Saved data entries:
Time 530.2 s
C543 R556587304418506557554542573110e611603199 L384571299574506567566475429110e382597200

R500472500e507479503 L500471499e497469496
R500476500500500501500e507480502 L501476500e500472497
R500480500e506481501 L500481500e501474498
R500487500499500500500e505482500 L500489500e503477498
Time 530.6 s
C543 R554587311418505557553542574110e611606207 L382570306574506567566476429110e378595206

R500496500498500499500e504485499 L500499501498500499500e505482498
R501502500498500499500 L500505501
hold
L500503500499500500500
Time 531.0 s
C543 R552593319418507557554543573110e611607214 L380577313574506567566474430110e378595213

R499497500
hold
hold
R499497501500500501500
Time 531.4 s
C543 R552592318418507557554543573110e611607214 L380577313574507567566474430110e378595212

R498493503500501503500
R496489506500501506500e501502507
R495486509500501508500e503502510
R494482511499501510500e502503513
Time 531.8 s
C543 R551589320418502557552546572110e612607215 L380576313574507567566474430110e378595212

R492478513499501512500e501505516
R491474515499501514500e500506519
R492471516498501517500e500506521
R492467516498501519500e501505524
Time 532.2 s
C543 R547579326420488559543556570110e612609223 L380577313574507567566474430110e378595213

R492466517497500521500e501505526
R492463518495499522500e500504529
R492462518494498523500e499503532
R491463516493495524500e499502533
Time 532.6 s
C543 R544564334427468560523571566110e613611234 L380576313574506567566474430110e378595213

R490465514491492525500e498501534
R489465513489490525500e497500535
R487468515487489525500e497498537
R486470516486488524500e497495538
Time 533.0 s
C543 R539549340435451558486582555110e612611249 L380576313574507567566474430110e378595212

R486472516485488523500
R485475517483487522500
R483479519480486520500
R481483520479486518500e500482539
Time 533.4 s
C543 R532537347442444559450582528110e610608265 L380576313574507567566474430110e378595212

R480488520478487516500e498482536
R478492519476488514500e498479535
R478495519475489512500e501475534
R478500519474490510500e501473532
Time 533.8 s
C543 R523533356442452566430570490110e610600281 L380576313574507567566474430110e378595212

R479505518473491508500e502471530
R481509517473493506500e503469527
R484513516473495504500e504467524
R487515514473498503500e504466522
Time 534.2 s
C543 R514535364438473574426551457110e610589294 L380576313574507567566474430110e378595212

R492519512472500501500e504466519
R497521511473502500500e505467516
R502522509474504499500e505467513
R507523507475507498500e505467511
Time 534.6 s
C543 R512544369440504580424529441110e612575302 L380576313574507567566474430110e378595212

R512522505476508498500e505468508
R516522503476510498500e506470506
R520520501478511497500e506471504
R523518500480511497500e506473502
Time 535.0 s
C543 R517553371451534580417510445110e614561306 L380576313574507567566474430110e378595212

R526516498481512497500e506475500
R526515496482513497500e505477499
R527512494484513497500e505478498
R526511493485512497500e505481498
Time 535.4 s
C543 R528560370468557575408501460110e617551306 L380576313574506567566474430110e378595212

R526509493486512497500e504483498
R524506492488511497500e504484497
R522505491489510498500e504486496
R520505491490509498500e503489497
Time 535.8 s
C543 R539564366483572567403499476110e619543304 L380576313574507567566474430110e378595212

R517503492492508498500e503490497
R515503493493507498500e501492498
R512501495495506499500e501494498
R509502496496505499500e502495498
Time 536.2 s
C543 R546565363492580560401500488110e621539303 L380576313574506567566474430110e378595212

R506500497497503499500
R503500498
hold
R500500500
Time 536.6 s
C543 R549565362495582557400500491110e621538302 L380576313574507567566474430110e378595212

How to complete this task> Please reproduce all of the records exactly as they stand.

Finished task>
Time 530.2 s
C543 R556587304418506557554542573110e611603199 L384571299574506567566475429110e382597200

R500472500e507479503 L500471499e497469496
R500476500500500501500e507480502 L501476500e500472497
R500480500e506481501 L500481500e501474498
R500487500499500500500e505482500 L500489500e503477498
Time 530.6 s
C543 R554587311418505557553542574110e611606207 L382570306574506567566476429110e378595206

R500496500498500499500e504485499 L500499501498500499500e505482498
R501502500498500499500 L500505501
hold
L500503500499500500500
Time 531.0 s
C543 R552593319418507557554543573110e611607214 L380577313574506567566474430110e378595213

R499497500
hold
hold
R499497501500500501500
Time 531.4 s
C543 R552592318418507557554543573110e611607214 L380577313574507567566474430110e378595212

R498493503500501503500
R496489506500501506500e501502507
R495486509500501508500e503502510
R494482511499501510500e502503513
Time 531.8 s
C543 R551589320418502557552546572110e612607215 L380576313574507567566474430110e378595212

R492478513499501512500e501505516
R491474515499501514500e500506519
R492471516498501517500e500506521
R492467516498501519500e501505524
Time 532.2 s
C543 R547579326420488559543556570110e612609223 L380577313574507567566474430110e378595213

R492466517497500521500e501505526
R492463518495499522500e500504529
R492462518494498523500e499503532
R491463516493495524500e499502533
Time 532.6 s
C543 R544564334427468560523571566110e613611234 L380576313574506567566474430110e378595213

R490465514491492525500e498501534
R489465513489490525500e497500535
R487468515487489525500e497498537
R486470516486488524500e497495538
Time 533.0 s
C543 R539549340435451558486582555110e612611249 L380576313574507567566474430110e378595212

R486472516485488523500
R485475517483487522500
R483479519480486520500
R481483520479486518500e500482539
Time 533.4 s
C543 R532537347442444559450582528110e610608265 L380576313574507567566474430110e378595212

R480488520478487516500e498482536
R478492519476488514500e498479535
R478495519475489512500e501475534
R478500519474490510500e501473532
Time 533.8 s
C543 R523533356442452566430570490110e610600281 L380576313574507567566474430110e378595212

R479505518473491508500e502471530
R481509517473493506500e503469527
R484513516473495504500e504467524
R487515514473498503500e504466522
Time 534.2 s
C543 R514535364438473574426551457110e610589294 L380576313574507567566474430110e378595212

R492519512472500501500e504466519
R497521511473502500500e505467516
R502522509474504499500e505467513
R507523507475507498500e505467511
Time 534.6 s
C543 R512544369440504580424529441110e612575302 L380576313574507567566474430110e378595212

R512522505476508498500e505468508
R516522503476510498500e506470506
R520520501478511497500e506471504
R523518500480511497500e506473502
Time 535.0 s
C543 R517553371451534580417510445110e614561306 L380576313574507567566474430110e378595212

R526516498481512497500e506475500
R526515496482513497500e505477499
R527512494484513497500e505478498
R526511493485512497500e505481498
Time 535.4 s
C543 R528560370468557575408501460110e617551306 L380576313574506567566474430110e378595212

R526509493486512497500e504483498
R524506492488511497500e504484497
R522505491489510498500e504486496
R520505491490509498500e503489497
Time 535.8 s
C543 R539564366483572567403499476110e619543304 L380576313574507567566474430110e378595212

R517503492492508498500e503490497
R515503493493507498500e501492498
R512501495495506499500e501494498
R509502496496505499500e502495498
Time 536.2 s
C543 R546565363492580560401500488110e621539303 L380576313574506567566474430110e378595212

R506500497497503499500
R503500498
hold
R500500500
Time 536.6 s
C543 R549565362495582557400500491110e621538302 L380576313574507567566474430110e378595212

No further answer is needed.